June 19, 2001
By NATALIE ANGIER
Only recently have doctors and researchers begun thinking of autoimmune syndromes as a kind of boxed set, rather than as a series of distinct disorders. And in some families, it seems, a predisposition to autoimmunity is a box packed by Pandora.
Sarah Ciambrone, 47, a manager of a medical clinic for the homeless in Boston, is hard-working, fit, spirited and renowned among local immunologists for the extent of her family hex. Ms. Ciambrone's mother had Graves' thyroiditis in her late 20's — an autoimmune disorder in which the thyroid gland becomes wildly overactive. One of Sarah's older brothers also came down with Graves' disease in his late 20's, and Sarah soon followed, turning hyperthyroid at the age of 23. Recently, she learned that one of her young maternal cousins had to be treated for Graves'. A maternal uncle has vitiligo, an autoimmune condition that destroys patches of pigment cells in the skin.
Another older brother came down with Type 1, or juvenile, diabetes in his early 30's, and had to start insulin injections. Then, six years ago, in addition to her thyroid condition, Sarah Ciambrone was afflicted with juvenile diabetes.
"It came on as a ton of bricks," she said. "I suddenly developed all the symptoms of full-blown diabetes, the extreme thirst, constant urination, fatigue, sudden and profound weight loss. One day I complained to the company nurse that I was feeling really lousy. She took my blood sugar, and it was so high that she called an ambulance.

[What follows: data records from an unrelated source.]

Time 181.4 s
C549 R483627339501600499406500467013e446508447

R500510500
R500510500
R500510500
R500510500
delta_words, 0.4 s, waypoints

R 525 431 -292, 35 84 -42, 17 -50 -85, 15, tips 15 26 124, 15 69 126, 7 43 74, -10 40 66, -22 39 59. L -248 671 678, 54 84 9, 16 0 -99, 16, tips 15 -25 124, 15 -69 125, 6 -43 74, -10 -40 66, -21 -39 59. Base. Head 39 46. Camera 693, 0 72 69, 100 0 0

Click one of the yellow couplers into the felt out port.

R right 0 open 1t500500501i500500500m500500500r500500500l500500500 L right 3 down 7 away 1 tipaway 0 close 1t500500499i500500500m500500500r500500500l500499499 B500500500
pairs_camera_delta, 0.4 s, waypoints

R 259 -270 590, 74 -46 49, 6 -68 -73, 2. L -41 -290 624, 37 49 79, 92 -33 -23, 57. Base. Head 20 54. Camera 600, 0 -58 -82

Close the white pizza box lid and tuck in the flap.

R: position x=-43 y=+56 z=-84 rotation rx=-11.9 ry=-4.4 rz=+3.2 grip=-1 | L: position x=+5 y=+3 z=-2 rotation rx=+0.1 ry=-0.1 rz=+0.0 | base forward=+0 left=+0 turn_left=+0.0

"I thought Graves' disease was a bad thing," she added, "but it's nothing compared to diabetes."
Her family history is so extreme, she said, "that the one brother I have without any autoimmune disease brags about it whenever he can."
So far, she said, her two teenage children likewise seem in the clear, but given her background, the one thing Ms. Ciambrone is not immune to is worry.